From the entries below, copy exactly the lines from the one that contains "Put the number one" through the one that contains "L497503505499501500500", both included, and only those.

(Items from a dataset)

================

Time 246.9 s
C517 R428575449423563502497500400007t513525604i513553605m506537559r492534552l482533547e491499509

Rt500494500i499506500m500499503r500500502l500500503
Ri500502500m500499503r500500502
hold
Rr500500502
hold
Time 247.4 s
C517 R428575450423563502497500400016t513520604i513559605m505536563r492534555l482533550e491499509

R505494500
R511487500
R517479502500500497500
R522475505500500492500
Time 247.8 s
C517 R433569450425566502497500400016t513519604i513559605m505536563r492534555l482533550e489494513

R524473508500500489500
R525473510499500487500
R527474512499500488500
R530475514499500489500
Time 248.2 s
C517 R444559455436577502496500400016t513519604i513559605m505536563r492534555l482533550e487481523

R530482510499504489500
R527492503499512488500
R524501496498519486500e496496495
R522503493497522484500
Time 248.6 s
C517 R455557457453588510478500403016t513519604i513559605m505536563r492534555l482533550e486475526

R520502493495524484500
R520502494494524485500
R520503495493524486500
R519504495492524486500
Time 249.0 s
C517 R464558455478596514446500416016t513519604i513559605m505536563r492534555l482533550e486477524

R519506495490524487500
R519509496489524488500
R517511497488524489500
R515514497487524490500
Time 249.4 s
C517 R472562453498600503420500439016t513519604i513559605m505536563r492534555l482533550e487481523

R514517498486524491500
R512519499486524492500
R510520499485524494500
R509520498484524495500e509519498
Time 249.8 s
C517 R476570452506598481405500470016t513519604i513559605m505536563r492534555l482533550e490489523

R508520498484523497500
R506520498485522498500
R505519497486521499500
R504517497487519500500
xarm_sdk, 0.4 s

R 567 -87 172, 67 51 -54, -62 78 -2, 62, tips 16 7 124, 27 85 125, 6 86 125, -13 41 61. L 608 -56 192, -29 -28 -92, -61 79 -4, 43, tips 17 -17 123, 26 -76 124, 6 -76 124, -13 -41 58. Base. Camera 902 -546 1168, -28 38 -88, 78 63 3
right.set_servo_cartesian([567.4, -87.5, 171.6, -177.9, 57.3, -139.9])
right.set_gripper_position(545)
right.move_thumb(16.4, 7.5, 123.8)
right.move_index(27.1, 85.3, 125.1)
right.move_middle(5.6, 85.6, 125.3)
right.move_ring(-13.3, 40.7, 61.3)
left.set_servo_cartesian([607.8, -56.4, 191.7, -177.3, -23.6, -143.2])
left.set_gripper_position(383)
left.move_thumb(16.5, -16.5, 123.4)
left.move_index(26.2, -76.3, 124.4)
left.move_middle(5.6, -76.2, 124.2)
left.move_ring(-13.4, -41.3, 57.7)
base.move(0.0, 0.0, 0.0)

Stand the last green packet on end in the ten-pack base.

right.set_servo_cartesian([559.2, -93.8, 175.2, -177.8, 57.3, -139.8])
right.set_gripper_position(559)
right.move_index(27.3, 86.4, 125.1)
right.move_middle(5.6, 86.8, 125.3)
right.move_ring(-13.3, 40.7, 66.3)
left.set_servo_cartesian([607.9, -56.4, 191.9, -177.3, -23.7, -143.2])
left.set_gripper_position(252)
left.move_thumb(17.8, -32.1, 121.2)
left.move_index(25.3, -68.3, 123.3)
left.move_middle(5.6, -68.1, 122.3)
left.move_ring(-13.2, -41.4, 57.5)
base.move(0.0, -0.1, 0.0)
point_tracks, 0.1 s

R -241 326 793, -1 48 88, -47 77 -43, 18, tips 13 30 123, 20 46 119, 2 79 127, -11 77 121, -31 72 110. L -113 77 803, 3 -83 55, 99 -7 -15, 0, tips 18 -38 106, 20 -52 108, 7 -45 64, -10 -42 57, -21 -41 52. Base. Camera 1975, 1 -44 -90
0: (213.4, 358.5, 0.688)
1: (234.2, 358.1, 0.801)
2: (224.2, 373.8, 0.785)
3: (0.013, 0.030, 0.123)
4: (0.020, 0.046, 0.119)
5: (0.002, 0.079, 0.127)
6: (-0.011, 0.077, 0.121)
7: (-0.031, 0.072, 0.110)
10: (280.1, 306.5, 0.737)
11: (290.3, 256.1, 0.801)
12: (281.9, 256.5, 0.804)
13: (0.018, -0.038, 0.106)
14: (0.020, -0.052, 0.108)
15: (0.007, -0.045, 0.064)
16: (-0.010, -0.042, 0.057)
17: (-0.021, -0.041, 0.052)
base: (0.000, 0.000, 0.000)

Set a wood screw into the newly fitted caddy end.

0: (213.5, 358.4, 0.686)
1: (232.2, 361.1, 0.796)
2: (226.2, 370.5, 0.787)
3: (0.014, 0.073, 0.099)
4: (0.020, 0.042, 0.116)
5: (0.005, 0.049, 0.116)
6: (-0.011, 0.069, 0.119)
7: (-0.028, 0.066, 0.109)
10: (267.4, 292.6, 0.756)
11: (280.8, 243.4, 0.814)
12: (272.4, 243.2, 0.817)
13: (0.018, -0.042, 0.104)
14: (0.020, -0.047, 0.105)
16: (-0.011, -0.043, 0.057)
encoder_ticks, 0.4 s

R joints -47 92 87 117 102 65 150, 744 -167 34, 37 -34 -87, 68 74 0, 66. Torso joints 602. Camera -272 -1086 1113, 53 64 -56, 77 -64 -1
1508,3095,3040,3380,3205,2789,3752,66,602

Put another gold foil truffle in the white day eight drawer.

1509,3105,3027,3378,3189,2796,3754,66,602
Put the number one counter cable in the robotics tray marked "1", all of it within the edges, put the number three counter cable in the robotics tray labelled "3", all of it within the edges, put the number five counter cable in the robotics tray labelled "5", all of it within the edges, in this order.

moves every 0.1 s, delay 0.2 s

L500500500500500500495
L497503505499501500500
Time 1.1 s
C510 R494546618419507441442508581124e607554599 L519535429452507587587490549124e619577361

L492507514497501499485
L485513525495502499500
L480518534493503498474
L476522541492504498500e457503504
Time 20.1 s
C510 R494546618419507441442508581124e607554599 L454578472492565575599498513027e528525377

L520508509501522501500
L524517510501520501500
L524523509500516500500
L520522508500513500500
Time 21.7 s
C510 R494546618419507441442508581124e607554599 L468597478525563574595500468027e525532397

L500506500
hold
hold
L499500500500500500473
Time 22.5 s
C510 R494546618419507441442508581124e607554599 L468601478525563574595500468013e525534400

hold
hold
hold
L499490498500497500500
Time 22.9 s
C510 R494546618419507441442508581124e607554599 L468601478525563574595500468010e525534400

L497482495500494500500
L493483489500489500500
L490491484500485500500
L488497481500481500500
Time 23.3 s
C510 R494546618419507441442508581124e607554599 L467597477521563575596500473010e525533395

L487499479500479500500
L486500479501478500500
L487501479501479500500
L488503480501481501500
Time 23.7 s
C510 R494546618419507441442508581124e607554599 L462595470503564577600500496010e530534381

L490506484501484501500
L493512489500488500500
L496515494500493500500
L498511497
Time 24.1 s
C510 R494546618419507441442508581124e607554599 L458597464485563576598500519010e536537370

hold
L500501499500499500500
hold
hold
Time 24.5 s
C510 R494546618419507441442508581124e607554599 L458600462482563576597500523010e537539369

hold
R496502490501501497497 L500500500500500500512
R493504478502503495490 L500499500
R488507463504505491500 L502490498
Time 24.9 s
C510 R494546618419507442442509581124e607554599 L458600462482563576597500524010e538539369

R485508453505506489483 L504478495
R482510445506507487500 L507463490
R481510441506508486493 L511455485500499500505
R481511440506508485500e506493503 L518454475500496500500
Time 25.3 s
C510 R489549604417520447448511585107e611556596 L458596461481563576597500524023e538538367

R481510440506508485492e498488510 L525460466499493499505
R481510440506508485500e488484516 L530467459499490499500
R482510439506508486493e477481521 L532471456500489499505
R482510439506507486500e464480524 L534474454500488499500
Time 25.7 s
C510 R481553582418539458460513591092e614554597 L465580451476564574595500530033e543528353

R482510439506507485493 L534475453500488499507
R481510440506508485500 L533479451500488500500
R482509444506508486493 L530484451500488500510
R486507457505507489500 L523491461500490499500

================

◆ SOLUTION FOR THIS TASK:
Put the number one counter cable in the robotics tray marked "1", all of it within the edges, put the number three counter cable in the robotics tray labelled "3", all of it within the edges, put the number five counter cable in the robotics tray labelled "5", all of it within the edges, in this order.

moves every 0.1 s, delay 0.2 s

L500500500500500500495
L497503505499501500500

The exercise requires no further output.